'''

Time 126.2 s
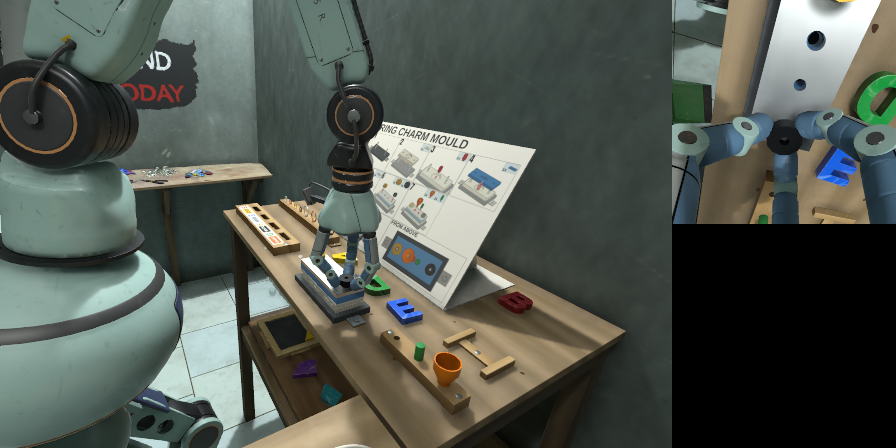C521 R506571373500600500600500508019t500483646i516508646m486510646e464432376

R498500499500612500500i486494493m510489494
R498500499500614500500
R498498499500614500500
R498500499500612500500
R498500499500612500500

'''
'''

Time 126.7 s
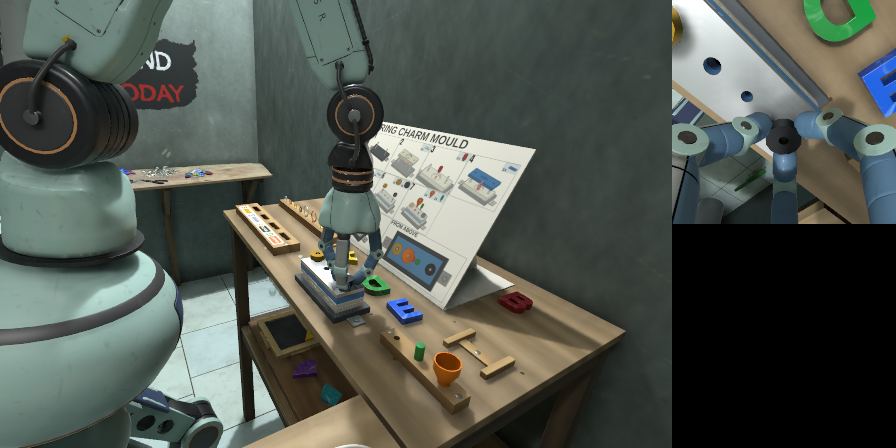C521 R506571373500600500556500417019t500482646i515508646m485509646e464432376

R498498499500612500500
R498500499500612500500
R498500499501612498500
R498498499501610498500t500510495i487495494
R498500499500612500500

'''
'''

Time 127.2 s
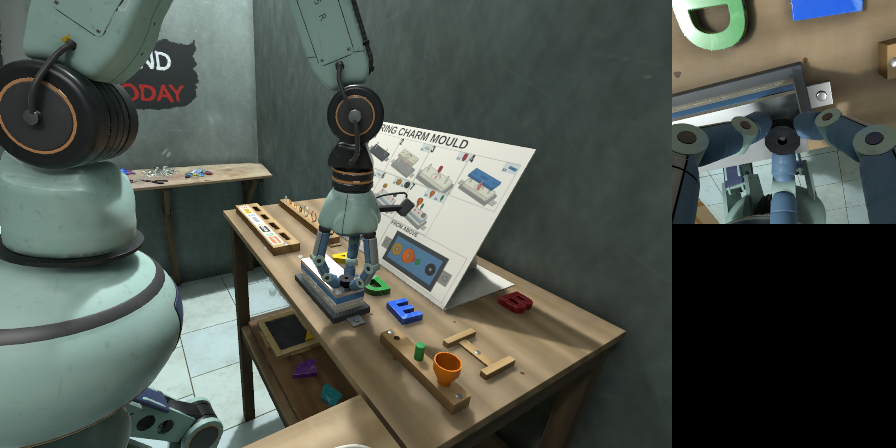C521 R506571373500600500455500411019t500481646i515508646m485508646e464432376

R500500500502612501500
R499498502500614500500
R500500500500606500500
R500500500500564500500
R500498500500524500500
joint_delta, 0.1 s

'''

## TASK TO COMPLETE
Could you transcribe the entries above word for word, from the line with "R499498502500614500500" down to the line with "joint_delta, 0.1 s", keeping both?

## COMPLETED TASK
R499498502500614500500
R500500500500606500500
R500500500500564500500
R500498500500524500500
joint_delta, 0.1 s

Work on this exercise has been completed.